All hail the Avocado Leader. A healthy future for business.
Now more than ever, shareholders are losing patience with leadership while employees and customers have a greater sway. A recent Strategy& research paper highlighted that Australia’s CEO turnover rate was highest in the world at 21.9%
The ivory towers of the past have been dismantled by social media, royal commissions and glassdoor.com reviews.
So, how can modern leaders adapt to this change?
Enter the Avocado Leader
Soft on the outside, hard on the inside.
How many times have you read an article on LinkedIn about the importance of soft skills? Google tells us that there are 456,000,000 hits in a simple search. Gurus are selling the power of empathy, authenticity and adaptive leadership styles. In theory this is great, but in practice the expectation for leaders can be unrealistic.
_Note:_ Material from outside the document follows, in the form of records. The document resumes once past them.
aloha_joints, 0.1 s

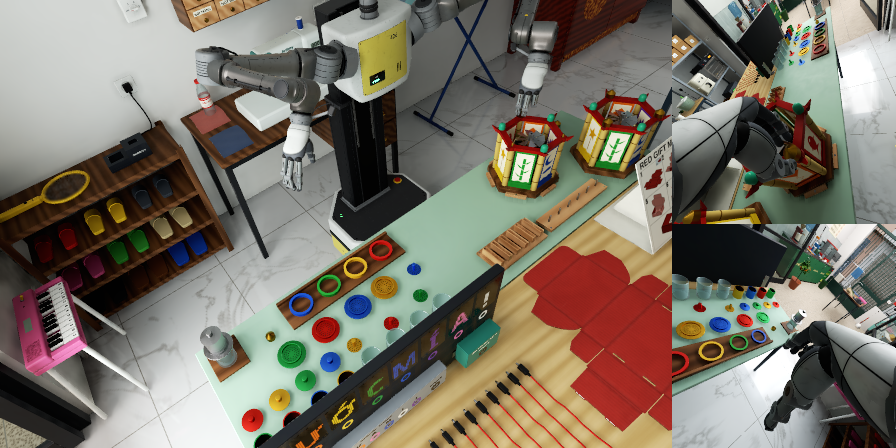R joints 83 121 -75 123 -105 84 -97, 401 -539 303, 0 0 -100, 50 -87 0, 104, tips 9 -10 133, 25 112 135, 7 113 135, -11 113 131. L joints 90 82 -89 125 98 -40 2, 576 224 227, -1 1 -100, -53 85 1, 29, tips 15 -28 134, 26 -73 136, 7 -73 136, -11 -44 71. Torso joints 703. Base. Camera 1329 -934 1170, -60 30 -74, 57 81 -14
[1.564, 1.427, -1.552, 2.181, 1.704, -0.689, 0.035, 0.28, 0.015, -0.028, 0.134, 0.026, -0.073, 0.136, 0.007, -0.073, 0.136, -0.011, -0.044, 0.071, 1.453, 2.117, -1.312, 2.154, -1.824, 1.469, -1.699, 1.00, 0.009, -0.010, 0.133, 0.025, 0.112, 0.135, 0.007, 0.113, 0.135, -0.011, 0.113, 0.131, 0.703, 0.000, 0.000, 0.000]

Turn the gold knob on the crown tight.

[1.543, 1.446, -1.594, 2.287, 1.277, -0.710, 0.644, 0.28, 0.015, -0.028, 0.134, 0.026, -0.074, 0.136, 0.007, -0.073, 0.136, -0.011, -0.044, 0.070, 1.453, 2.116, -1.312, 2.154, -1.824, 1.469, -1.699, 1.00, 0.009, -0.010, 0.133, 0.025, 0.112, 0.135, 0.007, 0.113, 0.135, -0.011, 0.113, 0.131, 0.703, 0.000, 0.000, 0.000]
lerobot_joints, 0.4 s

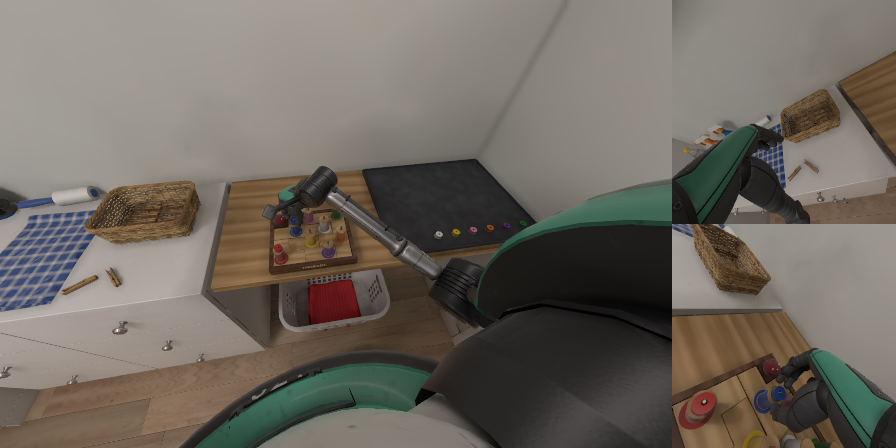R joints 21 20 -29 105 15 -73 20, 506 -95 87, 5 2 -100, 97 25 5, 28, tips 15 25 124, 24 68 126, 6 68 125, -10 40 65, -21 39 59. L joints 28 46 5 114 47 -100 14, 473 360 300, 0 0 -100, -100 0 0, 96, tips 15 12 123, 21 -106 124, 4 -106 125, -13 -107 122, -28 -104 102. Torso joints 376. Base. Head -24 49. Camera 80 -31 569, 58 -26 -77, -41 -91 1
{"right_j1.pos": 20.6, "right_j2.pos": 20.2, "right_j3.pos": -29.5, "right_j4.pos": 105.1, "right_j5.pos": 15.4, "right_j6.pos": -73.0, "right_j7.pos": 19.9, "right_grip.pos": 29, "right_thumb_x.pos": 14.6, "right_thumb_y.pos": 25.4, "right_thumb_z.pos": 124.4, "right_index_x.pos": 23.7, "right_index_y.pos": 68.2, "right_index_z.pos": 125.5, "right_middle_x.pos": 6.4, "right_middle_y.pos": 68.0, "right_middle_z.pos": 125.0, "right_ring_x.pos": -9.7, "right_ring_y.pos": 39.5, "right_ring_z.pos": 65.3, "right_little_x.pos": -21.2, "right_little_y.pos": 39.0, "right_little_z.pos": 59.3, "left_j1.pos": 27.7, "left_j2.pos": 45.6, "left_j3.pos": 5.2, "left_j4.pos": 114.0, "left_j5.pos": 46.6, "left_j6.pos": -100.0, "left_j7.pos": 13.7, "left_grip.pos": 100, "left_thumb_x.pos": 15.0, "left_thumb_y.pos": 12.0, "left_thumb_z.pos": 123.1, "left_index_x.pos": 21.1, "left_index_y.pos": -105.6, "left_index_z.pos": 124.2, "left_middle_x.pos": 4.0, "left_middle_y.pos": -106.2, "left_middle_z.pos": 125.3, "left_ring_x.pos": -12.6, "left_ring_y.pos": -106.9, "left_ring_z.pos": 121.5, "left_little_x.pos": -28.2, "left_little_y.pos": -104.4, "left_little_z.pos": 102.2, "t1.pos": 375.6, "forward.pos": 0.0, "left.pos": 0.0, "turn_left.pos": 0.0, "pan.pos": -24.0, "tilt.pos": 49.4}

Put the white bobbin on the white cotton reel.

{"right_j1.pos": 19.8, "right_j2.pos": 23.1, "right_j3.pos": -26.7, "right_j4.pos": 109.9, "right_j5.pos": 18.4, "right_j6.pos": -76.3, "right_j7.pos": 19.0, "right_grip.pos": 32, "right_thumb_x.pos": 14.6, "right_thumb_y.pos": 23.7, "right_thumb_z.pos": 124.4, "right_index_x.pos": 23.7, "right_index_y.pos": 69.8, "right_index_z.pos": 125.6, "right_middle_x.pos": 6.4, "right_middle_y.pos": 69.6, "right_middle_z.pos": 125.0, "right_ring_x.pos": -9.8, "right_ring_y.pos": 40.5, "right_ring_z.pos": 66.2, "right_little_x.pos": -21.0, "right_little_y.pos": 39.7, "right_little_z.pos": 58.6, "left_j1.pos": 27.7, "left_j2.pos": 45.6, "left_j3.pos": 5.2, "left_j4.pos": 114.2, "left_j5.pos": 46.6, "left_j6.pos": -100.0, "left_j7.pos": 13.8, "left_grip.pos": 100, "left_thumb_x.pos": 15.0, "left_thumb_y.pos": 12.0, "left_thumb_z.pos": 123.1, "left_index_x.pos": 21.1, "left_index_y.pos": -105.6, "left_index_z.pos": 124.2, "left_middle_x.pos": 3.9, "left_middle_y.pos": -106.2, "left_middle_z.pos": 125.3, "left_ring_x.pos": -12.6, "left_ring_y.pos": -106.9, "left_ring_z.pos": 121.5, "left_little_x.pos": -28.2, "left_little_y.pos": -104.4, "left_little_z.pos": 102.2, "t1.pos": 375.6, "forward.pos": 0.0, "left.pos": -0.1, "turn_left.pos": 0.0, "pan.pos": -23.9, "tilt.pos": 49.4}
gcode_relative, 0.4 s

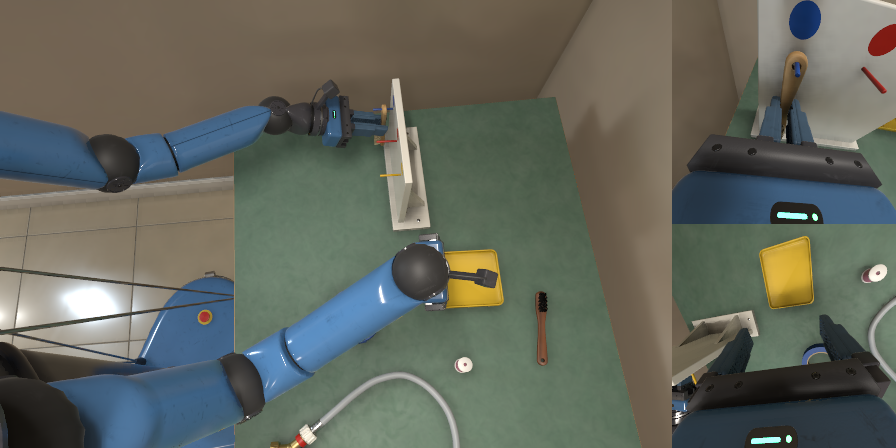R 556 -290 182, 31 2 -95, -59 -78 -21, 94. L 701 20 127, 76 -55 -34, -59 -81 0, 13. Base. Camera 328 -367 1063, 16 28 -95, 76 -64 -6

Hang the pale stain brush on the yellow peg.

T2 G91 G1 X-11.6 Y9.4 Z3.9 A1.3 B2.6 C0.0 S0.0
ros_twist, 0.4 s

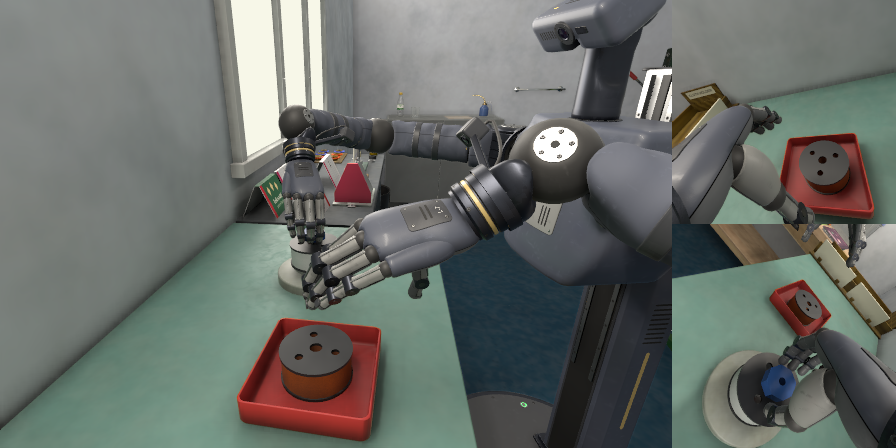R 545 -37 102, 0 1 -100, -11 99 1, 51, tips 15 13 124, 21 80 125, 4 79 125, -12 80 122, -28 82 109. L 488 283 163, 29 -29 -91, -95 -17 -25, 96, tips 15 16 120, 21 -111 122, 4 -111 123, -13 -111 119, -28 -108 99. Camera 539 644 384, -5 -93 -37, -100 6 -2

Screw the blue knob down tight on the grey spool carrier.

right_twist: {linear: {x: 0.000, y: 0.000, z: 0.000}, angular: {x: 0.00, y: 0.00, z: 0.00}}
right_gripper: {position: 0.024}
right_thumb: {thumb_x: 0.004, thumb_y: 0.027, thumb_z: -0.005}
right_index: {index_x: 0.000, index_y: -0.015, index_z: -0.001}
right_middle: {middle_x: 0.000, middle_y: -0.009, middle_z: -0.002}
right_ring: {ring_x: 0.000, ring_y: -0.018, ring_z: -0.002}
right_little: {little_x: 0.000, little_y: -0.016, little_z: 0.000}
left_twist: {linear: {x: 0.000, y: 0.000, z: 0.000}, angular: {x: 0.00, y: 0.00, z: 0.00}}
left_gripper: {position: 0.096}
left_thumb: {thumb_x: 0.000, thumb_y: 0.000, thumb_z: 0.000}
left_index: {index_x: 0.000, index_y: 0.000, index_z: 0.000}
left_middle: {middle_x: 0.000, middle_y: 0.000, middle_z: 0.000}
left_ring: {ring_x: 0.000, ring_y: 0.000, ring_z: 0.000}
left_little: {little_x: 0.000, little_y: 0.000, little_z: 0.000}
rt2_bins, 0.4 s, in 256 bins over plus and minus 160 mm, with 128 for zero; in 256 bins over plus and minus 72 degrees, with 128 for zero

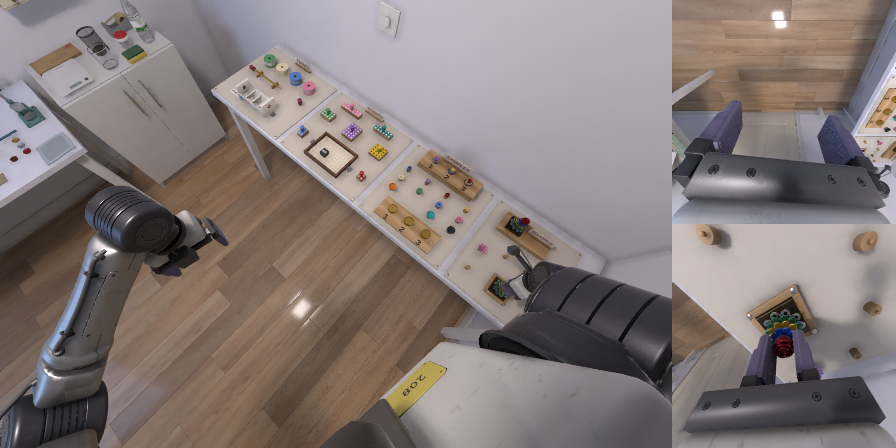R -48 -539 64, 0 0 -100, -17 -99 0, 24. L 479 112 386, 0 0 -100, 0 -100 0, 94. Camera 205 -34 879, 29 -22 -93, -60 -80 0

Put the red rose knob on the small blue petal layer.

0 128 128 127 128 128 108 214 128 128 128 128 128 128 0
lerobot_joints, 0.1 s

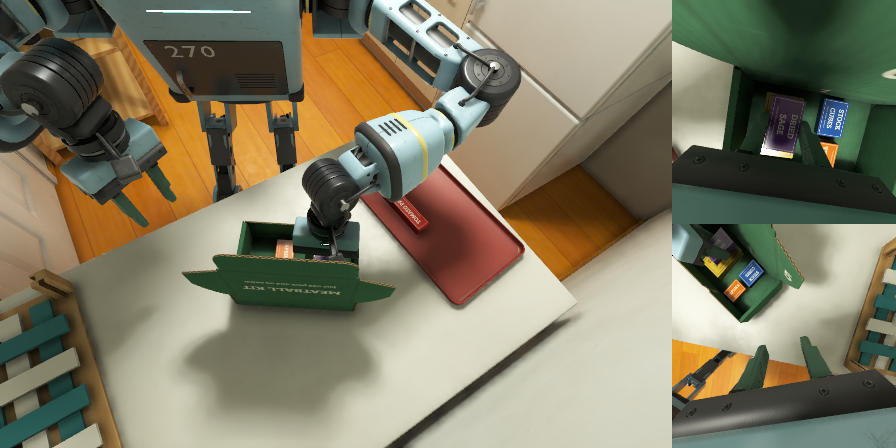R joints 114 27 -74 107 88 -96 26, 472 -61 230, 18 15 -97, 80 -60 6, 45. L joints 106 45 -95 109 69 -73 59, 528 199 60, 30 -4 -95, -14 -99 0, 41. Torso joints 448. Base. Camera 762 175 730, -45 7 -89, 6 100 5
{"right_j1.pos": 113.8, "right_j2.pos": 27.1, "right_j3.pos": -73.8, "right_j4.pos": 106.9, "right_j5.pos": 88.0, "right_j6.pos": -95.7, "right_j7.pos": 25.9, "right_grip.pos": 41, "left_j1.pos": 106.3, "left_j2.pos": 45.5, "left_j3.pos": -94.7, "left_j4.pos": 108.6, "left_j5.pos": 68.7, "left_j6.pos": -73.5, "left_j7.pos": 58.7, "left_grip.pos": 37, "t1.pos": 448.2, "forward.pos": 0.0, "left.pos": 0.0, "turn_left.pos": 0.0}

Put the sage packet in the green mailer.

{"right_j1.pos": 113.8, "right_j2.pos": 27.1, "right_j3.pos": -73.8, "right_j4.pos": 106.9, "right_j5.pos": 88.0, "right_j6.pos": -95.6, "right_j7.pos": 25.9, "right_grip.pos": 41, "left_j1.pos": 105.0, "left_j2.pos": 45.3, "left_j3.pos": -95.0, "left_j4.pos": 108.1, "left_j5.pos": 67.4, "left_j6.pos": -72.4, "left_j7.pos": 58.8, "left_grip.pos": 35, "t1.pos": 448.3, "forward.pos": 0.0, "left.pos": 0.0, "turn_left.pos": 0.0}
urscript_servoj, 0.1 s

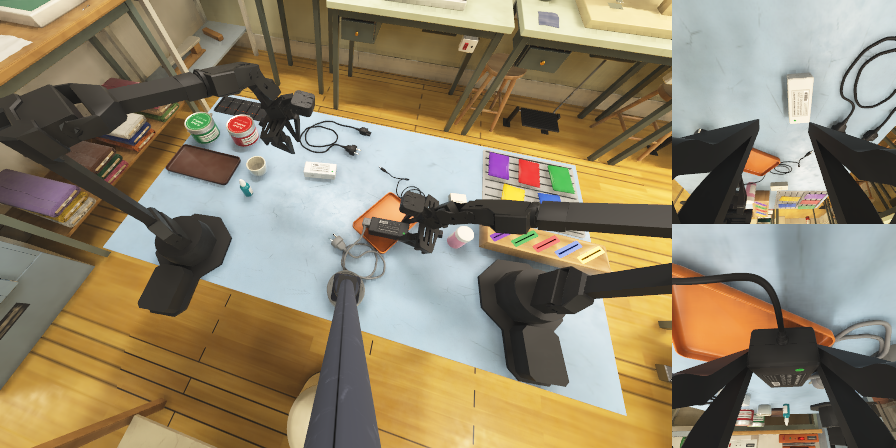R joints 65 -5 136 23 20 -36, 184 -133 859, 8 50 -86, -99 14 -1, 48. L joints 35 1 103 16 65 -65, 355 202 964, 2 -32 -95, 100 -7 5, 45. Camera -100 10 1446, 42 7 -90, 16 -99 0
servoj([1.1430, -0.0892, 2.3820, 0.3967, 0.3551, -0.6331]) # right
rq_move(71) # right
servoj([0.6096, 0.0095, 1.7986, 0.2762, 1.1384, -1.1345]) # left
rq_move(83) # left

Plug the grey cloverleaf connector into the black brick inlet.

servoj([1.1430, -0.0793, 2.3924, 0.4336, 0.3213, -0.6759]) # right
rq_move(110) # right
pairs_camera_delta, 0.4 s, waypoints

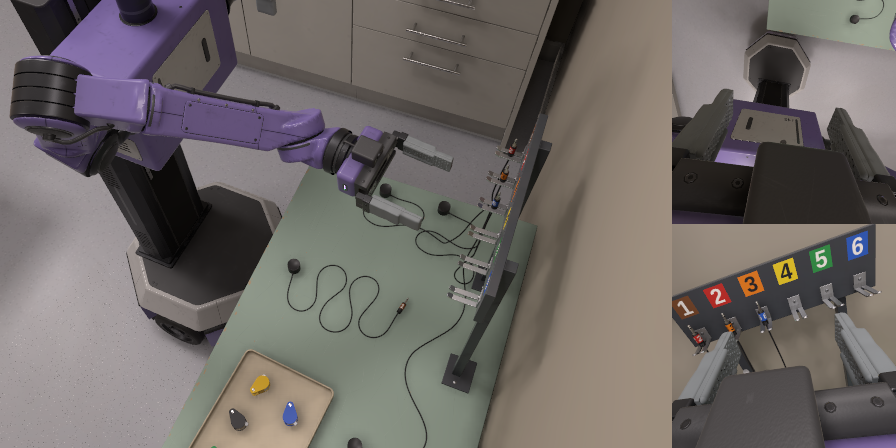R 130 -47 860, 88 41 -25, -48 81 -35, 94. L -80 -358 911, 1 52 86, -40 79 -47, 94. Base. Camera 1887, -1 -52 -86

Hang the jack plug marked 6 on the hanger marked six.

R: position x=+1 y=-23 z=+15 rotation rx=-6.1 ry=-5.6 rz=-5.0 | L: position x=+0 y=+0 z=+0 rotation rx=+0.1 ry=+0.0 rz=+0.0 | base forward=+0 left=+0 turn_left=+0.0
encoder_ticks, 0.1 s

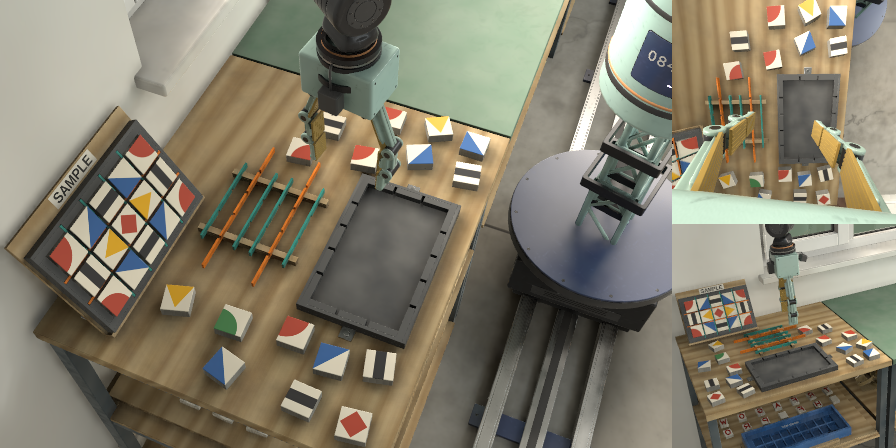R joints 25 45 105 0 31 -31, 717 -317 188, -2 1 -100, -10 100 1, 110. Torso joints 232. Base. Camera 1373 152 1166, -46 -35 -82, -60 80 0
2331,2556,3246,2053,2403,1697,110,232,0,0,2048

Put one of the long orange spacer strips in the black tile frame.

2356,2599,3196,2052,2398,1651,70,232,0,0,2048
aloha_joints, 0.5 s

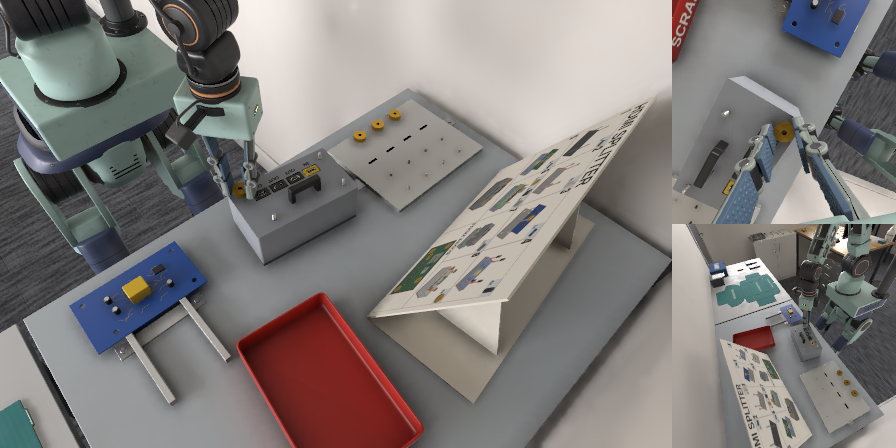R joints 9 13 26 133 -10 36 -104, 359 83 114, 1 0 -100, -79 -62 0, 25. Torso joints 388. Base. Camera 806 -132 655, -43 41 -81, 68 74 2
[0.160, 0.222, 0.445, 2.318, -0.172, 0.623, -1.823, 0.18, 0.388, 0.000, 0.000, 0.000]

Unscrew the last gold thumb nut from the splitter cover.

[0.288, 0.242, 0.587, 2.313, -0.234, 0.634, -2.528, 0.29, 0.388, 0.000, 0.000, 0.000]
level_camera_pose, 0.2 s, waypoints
There is a conflict in traditional leadership theory. The majority of executives are incentivised by growth, revenue and other hard business metrics, not their level of empathy or self-awareness.
Okay, this idea is a bit firm, and a bit green, but the logic stands. The future of leadership requires balance. Enter the Avocado Leader.
So, how can this fruit help you build your internal leadership capability in your business?
Growing Avocado Leadership
There are three simple steps that you can take to start harvesting the untapped potential of your leaders.
1. Set clear expectations
We need a balance between ‘the hard’ – commercial acumen, determined results orientation, and ‘the soft’ – empathy and the emotional intelligence to create psychological safety.
As a result we need our development initiatives and performance processes to clearly link individual leader behaviour to these desired outcomes.
Leaders need to create an environment that helps employees share their ideas, disrupt and challenge. But, this is not at the expense of business priorities. The art here is to skilfully ask for challenge and if you disagree then explain the business rationale behind why.
We need to reset expectations about what leadership behaviours are required to deliver on strategy. And, ultimately hold leaders accountable to these (see step 3).
2. Build capability to manage the hard with the soft
Develop your leaders by focusing on business outcomes. What is your business case for investing time in soft-skills? Leaders who demonstrate empathy, authenticity and emotional intelligence can help your organisation accelerate growth, innovation and create an environment where the best idea wins.
3. Hold leaders accountable
Greater appetites for transparency and accountability is leading some boards to hire a psychologist to give feedback on their meetings. Transparency drives performance because it helps leaders understand what behaviours to prioritise over the rest. Get this right and you have a competitive advantage.
The key for any organisation is to stick with it. Nothing will change if you are not prepared to hold leaders accountable for being leaders.
The key takeaway for me is that the future of leadership requires balance.
Too soft and we will never get executive level buy-in or investment.
Too hard and we will build cultures that inhibit psychological safety, growth and innovation.